Other sizes and bases trained with the same recipe:

- **Qwen3**: [Qwen3-0.6B](https://huggingface.co/Ayansk11/FinSenti-Qwen3-0.6B), [Qwen3-1.7B](https://huggingface.co/Ayansk11/FinSenti-Qwen3-1.7B), [Qwen3-4B](https://huggingface.co/Ayansk11/FinSenti-Qwen3-4B), [Qwen3-8B](https://huggingface.co/Ayansk11/FinSenti-Qwen3-8B)
- **Qwen3.5**: [Qwen3.5-0.8B](https://huggingface.co/Ayansk11/FinSenti-Qwen3.5-0.8B), [Qwen3.5-2B](https://huggingface.co/Ayansk11/FinSenti-Qwen3.5-2B), [Qwen3.5-4B](https://huggingface.co/Ayansk11/FinSenti-Qwen3.5-4B), [Qwen3.5-9B](https://huggingface.co/Ayansk11/FinSenti-Qwen3.5-9B)
- **DeepSeek**: [DeepSeek-R1-1.5B](https://huggingface.co/Ayansk11/FinSenti-DeepSeek-R1-1.5B)
- **Tiny-LLM**: [Tiny-LLM-10M](https://huggingface.co/Ayansk11/FinSenti-Tiny-LLM-10M)
- **Llama-3**: [Llama-3.2-1B](https://huggingface.co/Ayansk11/FinSenti-Llama-3.2-1B)
- **SmolLM**: [SmolLM-1.7B](https://huggingface.co/Ayansk11/FinSenti-SmolLM-1.7B)
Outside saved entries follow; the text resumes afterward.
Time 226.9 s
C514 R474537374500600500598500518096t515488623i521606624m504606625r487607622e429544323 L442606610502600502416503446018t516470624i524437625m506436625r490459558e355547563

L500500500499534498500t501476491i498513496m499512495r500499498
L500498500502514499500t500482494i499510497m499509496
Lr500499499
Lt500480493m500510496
There's a GGUF build of this same model at
[Ayansk11/FinSenti-MobileLLM-R1-950M-GGUF](https://huggingface.co/Ayansk11/FinSenti-MobileLLM-R1-950M-GGUF) for Ollama and
llama.cpp, and the dataset itself is at
[Ayansk11/FinSenti-Dataset](https://huggingface.co/datasets/Ayansk11/FinSenti-Dataset).

If you're picking a size, a rough guide:

- **Need it on a phone or browser?** Look at the smallest model in the
  group (Qwen3-0.6B) or its GGUF.
- **Laptop with no GPU?** Any model up to ~2B as Q4_K_M GGUF works.
- **Single 8-12 GB GPU?** The 1.5B-4B sizes are the sweet spot.
- **Server or workstation?** The 8B / 9B variants give the best reasoning
  but need the memory.

## Citation

If you use this model in research, please cite:

```bibtex
@misc{shaikh2026finsenti,
  title  = {FinSenti: Small Language Models for Financial Sentiment with Chain-of-Thought Reasoning},
  author = {Shaikh, Ayan},
  year   = {2026},
  url    = {https://huggingface.co/collections/Ayansk11/finsenti},
  note   = {Indiana University}
}
```

## License

Apache 2.0, same as the base model.

## Acknowledgements

Trained on the Indiana University BigRed200 cluster.
Thanks to the Unsloth and TRL teams for the trainer stack, and to the
Qwen / DeepSeek teams for the base models.